Господин Президент. Мне тяжело писать это письмо. Но я думаю, что если бы где-нибудь встречу с Вами сочли бы нежелательной по той причине, что Вы – патриот Америки, – Вы бы тоже были оскорблены.
…Так как весь этот эпизод уже получил исказительное гласное толкование и весьма вероятно, что мотивы моего неприезда также будут искажены, – боюсь, что я буду вынужден опубликовать это письмо, простите.
Главный враг всякого общества – оно само
Из интервью для газеты «Le Figaro»
Париж, 19 сентября 1993
Если коммунизм пал, кто враг теперь?
Я думаю, этот вопрос относится не только ко мне, но и к миллионам людей в мире, в том числе и на Западе. За время Холодной войны люди привыкли к синдрому «иметь врага», и некоторые сейчас, может быть, растеряны. Но давняя мудрость состоит в том, что главный враг человека – он сам, и главный враг всякого общества – оно само, это общество. Не надо непременно жить в поисках внешнего врага. Христианская религия учит нас бороться прежде всего со злом внутри самих себя.
Коммунизм был вашей неотступной мыслью все эти годы. Продолжаете ли вы думать о нём?
Я думаю не о коммунизме сегодня, а об остатках коммунизма, которые сохранились в сознании людей и в структуре общества российского. Для меня гораздо большая забота – новое, очень трудное, тяжёлое состояние России. Я думаю, что полного ликования оттого, что пал коммунизм, следовало бы избежать. Потому что коммунизм давал совершенно ложные, обманчивые ответы на совершенно справедливое негодование людей. Сегодня прямой опасности коммунизма для человечества нет. Но те несправедливости, та безмерная алчность наживы, которая не считается с людьми, они, к сожалению, остались, и если человечество не начнёт перерабатывать в себе эти пороки, то никто не может поручиться, что в XXI столетии в какой-нибудь другой части планеты не возникнет нечто подобное коммунизму.
Вас безпокоит, что капитализм захлестнёт Россию?

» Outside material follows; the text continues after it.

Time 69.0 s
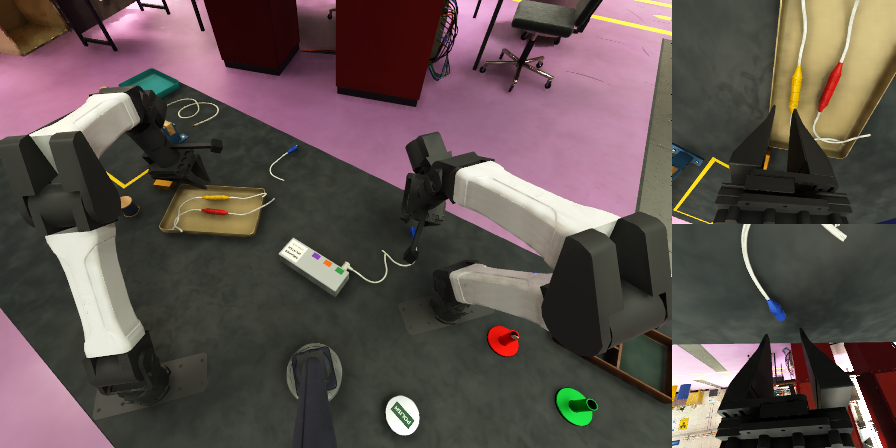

Не капитализм. Рыночная экономика, инициативная рыночная экономика в России существовала отличным образом и до революции. По промышленному развитию Россия уже была на 4-м месте в мире. А зерном она кормила всю Европу. В России была полная свобода личной инициативы и экономической деятельности. Но то был производственный капитализм, создавались ценности. В том-то и дело, что сегодня в России «капиталисты» ничего не создают, только воруют.
Вопрос культуры. Канцлер Коль сказал, что, несмотря на коммунизм, в Восточной Германии было больше культуры, чем в Западной: там больше читали, все играли на каком-нибудь музыкальном инструменте. Что вы думаете? Коммунизм не разрушил культуру, а Запад эту культуру разрушил?
Когда сравнивают Россию с Западом, вопрос почему-то всегда строится только в плоскости экономики и политики. Экономику переймут? политический строй переймут или нет? Но национальный организм – сложный, живой и многообразный. В нём таятся традиции веков, миропонимания, народного характера, уклада жизни. И при тех же самых экономических обстоятельствах, и при сходном политическом строе – страна может выглядеть совершенно иначе. Так вот потому, что национальная культура, национальный быт состоит из многих этих граней, их нельзя сводить только к экономической и политической плоскости. У нас была великолепная культура, потом она была жестоко подавлена и искорёжена. Можно надеяться, что она возродится. Сегодняшняя безумная оргия наживы мешает развитию культуры. Конечно, надо признать, что положение России сегодня очень тяжело, и материально, и, даже ещё более, морально. Я не беру на себя роли пророка. Я могу только высказывать свою личную надежду.